First let me say that sensible testing of a sharp hypothesis such as $a=0$ requires a thoughtful prior distribution for $a$, because the Bayes factor depend critically on this prior. Many Bayesians will not test a sharp hypothesis, but I will.

Before proceeding, I must tell you that I don't really understand what you say you're doing and so I may be giving you advice that you're not looking for. I hope you can follow may notation.

Let the data be $n$ observations: $y = ((x_1,y_1), \ldots, (x_n,y_n))$, where (according to the more general model and includes the slope) $$ p(y_i|a,b,\sigma^2) = \textsf{N}(y_i|b+a\,x_i,\sigma^2). $$ (I am suppressing the independent variable $x_i$ from the list of conditioning arguments for notational simplicity.) The likelihood is given by $$ p(y|a,b,\sigma^2) = \prod_{i=1}^n p(y_i|a,b,\sigma^2). $$ Given a prior for $(a,b,\sigma^2)$, the posterior distribution is \begin{equation} p(a,b,\sigma^2|y) = \frac{p(y|a,b,\sigma^2)\,p(a,b,\sigma^2)}{p(y)}, \end{equation} where the likelihood of the data according to the more general model is \begin{equation} \begin{split} p(y) &= \iiint p(y|a,b,\sigma^2)\,p(a,b,\sigma)\,d\sigma^2\,db\,da \\ &= \int\left(\iint p(y|a,b,\sigma^2)\,p(b,\sigma^2)\,d\sigma^2\,db\right) p(a|b,\sigma^2)\,da \\ &= \int p(y|a)\,p(a|b,\sigma^2)\,da , \end{split} \end{equation} where I have used $p(a,b,\sigma^2) = p(a|b,\sigma^2)\,p(b,\sigma^2)$. Note that $p(y|a)$ is the (marginal) likelihood for $a$ and $p(a|b,\sigma^2)$ is the conditional prior for $a$. If the prior for $a$ is independent of $(b,\sigma^2)$, then $p(a|b,\sigma^2) = p(a)$. I will assume that is true.

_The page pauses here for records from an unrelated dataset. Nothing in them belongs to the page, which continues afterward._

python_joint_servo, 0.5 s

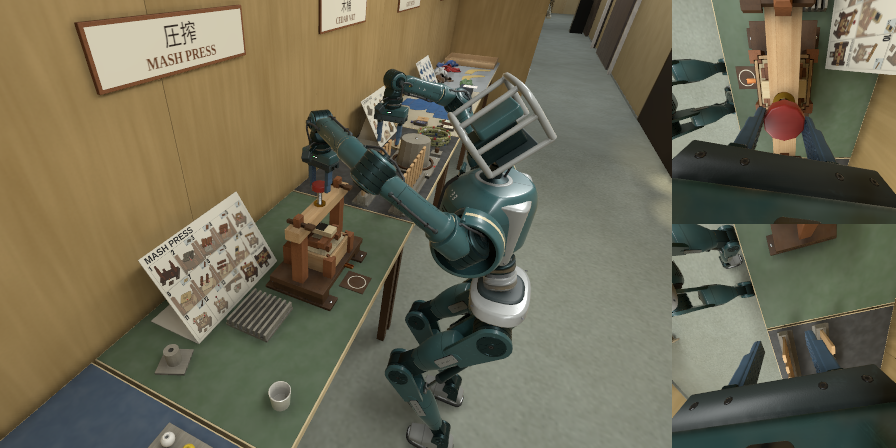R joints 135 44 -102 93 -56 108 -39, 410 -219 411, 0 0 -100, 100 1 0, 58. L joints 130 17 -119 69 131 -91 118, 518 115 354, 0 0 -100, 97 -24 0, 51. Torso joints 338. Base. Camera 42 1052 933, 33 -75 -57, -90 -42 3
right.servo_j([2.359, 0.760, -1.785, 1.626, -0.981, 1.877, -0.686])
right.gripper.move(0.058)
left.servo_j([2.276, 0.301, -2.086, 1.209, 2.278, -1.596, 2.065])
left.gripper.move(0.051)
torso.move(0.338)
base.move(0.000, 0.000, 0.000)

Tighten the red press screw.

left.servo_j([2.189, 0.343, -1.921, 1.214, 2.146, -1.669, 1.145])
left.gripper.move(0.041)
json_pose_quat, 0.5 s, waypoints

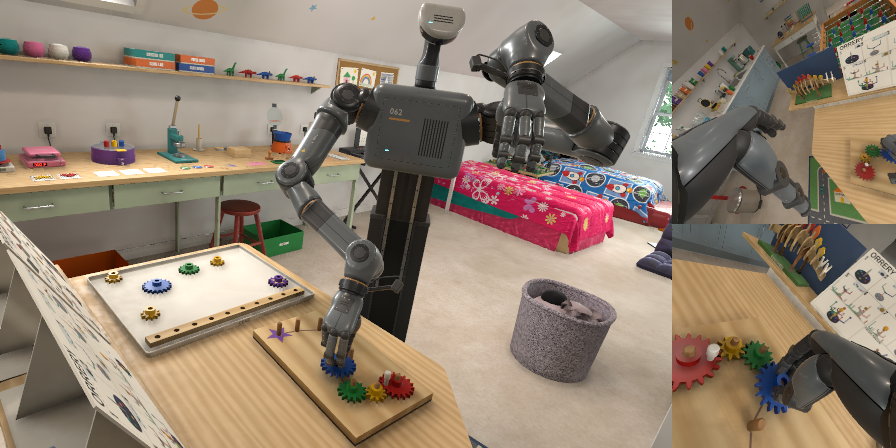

With these expressions, we can now write the marginal posterior for $a$: \begin{equation} p(a|y) = \frac{p(y|a)\,p(a)}{p(y)}. \end{equation} We will now rearrange this expression: \begin{equation} \frac{p(y|a)}{p(y)} = \frac{p(a|y)}{p(a)}. \end{equation} Since this expression is true for every value of $a$, it is true in particular for $a = 0$: \begin{equation} \frac{p(y|a=0)}{p(y)} = \frac{p(a=0|y)}{p(a=0)}. \end{equation} Note that the numerator in the fraction on the left-hand side is the likelihood of the data according to the restricted model (i.e., restricted to $a=0$). And, as already noted, the denominator is the likelihood of the data according to the more general model. Therefore, the left-hand side is the Bayes factor in favor of the restricted model relative to the more general model.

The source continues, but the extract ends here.